String streamName = "durable";
StreamOptions options = StreamOptions.fixedType(StreamScope.DURABLE, streamName, streamName, 0, classNameDescriptor);
DXTickStream stream = db.createStream(streamName, streamOptions);
...
info

You can also create a durable stream by running a Data Definition Language command.

Transient Streams

Transient types of TimeBase streams are used for message brokerage. Transient messages are stored in the system circular memory buffer. When data in a transient stream is read by all readers (cursors), it is discarded.

Example

Suppose that Cursors 1-3 are the only registered readers. Cursor 3 is the slowest one (behind the other two). When Cursor 3 reads the next message (on the far left of the box), it will "fall off the queue" and be discarded. If at this time Cursor 4 were to subscribe for this stream, it would never get the discarded message. In fact, if no cursors are subscribed to a transient stream, then all messages written to it are immediately discarded. In TimeBase, a transient stream is almost indistinguishable from a durable stream API-wise. Just like multiple clients may subscribe to a transient stream, they could subscribe to a durable stream in the exact same way. A client can even open a cursor that is subscribed to a number of streams at the same time, some durable and some transient.

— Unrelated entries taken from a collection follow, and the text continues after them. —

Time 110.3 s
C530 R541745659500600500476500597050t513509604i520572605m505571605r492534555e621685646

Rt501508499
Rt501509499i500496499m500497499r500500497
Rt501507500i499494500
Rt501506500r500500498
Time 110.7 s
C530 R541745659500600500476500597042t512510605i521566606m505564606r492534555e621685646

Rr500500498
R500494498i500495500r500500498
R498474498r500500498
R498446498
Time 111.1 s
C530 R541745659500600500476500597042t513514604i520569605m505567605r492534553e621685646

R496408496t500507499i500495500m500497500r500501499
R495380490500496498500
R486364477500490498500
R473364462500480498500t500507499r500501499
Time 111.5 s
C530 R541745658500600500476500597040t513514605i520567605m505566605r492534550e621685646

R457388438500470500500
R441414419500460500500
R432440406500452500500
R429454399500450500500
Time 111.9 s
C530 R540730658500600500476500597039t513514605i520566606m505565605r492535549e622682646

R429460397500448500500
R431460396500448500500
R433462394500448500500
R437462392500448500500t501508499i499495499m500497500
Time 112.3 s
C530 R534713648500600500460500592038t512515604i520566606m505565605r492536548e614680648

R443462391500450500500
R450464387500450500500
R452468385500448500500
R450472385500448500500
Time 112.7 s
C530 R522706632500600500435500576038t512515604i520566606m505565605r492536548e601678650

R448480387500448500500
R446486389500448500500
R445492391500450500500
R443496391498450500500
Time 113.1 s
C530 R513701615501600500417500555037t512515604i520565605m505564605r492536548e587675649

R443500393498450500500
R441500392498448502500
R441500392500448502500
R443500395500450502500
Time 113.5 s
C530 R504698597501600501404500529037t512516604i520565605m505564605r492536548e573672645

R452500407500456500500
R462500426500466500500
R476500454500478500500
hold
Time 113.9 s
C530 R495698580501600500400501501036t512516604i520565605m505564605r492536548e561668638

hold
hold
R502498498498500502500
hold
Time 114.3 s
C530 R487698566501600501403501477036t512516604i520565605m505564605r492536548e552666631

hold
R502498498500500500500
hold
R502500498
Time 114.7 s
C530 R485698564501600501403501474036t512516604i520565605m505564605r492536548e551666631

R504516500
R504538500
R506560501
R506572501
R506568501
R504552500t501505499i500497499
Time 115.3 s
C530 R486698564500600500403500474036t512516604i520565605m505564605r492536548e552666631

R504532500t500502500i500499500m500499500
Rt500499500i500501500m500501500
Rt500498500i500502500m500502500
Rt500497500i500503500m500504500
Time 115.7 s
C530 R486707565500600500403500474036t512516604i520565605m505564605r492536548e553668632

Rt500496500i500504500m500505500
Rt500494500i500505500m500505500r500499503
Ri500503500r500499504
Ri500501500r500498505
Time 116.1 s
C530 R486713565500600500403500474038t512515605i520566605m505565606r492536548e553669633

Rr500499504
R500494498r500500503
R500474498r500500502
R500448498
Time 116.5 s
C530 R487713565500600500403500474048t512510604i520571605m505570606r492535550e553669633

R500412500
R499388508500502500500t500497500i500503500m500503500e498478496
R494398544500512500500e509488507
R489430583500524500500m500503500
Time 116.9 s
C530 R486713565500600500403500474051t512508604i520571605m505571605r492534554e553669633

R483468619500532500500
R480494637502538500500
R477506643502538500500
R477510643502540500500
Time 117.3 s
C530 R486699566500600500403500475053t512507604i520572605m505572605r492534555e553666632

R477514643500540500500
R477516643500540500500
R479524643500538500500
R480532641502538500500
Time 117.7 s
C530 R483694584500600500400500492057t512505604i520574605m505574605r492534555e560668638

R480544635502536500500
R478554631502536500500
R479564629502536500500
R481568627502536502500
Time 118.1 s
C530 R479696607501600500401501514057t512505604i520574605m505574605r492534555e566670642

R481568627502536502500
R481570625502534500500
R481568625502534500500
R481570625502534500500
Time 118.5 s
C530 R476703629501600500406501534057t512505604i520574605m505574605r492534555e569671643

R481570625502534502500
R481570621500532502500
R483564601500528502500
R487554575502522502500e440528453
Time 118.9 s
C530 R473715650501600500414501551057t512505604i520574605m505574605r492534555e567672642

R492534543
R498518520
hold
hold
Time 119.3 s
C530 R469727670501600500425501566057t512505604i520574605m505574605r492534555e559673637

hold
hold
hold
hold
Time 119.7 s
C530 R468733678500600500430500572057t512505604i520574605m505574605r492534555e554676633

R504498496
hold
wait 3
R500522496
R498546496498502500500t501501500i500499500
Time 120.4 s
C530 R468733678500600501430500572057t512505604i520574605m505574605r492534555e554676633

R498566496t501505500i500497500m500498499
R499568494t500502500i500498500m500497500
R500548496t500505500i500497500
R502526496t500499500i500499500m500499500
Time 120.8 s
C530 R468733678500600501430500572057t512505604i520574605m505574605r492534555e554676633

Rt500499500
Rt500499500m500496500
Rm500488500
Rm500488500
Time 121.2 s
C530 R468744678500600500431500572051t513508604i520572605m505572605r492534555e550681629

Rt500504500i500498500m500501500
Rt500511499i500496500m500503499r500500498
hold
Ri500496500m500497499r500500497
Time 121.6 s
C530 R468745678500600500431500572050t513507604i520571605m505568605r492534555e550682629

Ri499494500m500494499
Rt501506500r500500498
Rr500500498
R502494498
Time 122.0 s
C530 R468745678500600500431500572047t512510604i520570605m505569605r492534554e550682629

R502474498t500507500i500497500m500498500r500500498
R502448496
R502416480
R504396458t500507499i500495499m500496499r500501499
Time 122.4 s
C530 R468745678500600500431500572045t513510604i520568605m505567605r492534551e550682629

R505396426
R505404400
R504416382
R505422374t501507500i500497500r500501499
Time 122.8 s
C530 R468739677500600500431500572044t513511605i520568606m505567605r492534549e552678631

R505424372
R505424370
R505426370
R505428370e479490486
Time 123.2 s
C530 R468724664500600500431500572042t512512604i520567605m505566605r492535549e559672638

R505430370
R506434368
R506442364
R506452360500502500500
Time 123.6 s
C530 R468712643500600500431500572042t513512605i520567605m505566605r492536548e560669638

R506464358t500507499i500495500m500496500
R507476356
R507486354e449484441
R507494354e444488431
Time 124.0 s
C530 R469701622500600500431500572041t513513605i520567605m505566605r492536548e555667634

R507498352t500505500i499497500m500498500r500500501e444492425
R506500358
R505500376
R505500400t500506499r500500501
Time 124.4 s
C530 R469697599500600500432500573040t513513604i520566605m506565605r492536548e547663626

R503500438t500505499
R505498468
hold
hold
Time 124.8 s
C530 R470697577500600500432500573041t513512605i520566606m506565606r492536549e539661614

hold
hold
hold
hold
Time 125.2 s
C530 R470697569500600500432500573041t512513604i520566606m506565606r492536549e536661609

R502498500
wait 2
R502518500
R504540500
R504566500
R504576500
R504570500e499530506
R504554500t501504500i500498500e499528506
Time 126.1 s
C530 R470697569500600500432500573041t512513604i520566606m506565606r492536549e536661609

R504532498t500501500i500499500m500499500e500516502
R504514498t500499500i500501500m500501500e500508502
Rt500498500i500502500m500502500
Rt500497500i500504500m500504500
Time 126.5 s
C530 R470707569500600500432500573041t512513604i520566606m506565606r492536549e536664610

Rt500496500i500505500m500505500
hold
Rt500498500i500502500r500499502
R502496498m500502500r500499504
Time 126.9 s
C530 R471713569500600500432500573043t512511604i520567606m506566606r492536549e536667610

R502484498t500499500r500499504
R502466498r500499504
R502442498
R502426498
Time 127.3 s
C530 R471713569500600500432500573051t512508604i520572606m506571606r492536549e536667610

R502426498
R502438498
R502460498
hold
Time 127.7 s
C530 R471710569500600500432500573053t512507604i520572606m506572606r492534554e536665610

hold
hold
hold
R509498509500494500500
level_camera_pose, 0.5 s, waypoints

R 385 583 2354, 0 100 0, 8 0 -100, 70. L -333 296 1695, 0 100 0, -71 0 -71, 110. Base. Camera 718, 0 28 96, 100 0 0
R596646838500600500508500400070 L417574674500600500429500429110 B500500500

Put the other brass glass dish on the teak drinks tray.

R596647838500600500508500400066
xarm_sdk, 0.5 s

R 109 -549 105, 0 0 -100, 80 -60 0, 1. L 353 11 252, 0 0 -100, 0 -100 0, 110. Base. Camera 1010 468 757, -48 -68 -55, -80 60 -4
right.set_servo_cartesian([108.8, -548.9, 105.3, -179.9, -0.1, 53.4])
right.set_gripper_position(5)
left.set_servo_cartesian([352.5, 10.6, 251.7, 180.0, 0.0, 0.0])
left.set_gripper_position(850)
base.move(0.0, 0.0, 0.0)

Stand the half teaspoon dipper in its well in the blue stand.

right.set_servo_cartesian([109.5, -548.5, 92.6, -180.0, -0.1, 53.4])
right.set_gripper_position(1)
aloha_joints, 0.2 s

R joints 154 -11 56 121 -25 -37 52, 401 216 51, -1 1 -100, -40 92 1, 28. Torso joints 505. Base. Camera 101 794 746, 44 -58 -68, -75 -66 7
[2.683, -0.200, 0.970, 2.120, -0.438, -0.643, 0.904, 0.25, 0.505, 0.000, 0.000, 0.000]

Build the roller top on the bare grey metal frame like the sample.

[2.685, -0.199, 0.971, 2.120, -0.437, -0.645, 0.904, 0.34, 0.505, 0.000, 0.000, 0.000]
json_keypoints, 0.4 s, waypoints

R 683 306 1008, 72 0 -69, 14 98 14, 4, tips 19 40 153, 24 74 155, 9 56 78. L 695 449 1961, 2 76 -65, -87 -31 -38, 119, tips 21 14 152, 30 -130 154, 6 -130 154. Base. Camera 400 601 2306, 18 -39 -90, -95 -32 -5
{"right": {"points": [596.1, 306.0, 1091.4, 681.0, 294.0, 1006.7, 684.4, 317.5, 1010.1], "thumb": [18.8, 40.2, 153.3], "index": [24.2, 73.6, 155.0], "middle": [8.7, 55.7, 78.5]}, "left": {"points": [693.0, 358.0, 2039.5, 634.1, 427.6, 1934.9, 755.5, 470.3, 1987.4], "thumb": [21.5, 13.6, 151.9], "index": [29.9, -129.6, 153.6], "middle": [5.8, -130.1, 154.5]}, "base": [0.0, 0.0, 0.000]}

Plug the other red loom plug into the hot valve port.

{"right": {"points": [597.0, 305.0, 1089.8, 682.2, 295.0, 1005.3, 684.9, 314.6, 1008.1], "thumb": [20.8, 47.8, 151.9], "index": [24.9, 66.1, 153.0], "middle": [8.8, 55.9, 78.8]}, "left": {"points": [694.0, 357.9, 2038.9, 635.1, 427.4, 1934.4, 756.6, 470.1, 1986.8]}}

//Create a transient stream 

RecordclassNameDescriptor classNameDescriptor = Introspector.createMessageIntrospector().introspectRecordclassName(TestMessage.className);
...
String streamName = "transient";
StreamOptions options = StreamOptions.fixedType(StreamScope.TRANSIENT, streamName, streamName, 0, classNameDescriptor);
DXTickStream stream = db.createStream(streamName, streamOptions);
...
info

You can also create a transient stream by running a Data Definition Language command.

Memory Management for Transient Streams

As stated earlier, transient messages are stored in a circular memory buffer. In case any cursor (reader) is slower in consuming stream data, the pressure on the memory may start growing. In this case memory buffer will start expanding within predefined settings:

  • Memory buffer maximum amount of memory to use, in bytes. Set this limit to a reasonable number, depending on the amount of available memory.
  • Memory buffer maximum time difference between head and tail. This is important when buffering live data, and you do not need data older than the specified time range (e.g. 30 seconds).

Either or both ways can be used independently. What happens when the limit is exceeded, and the buffer fills up, depends on the type of the transient stream.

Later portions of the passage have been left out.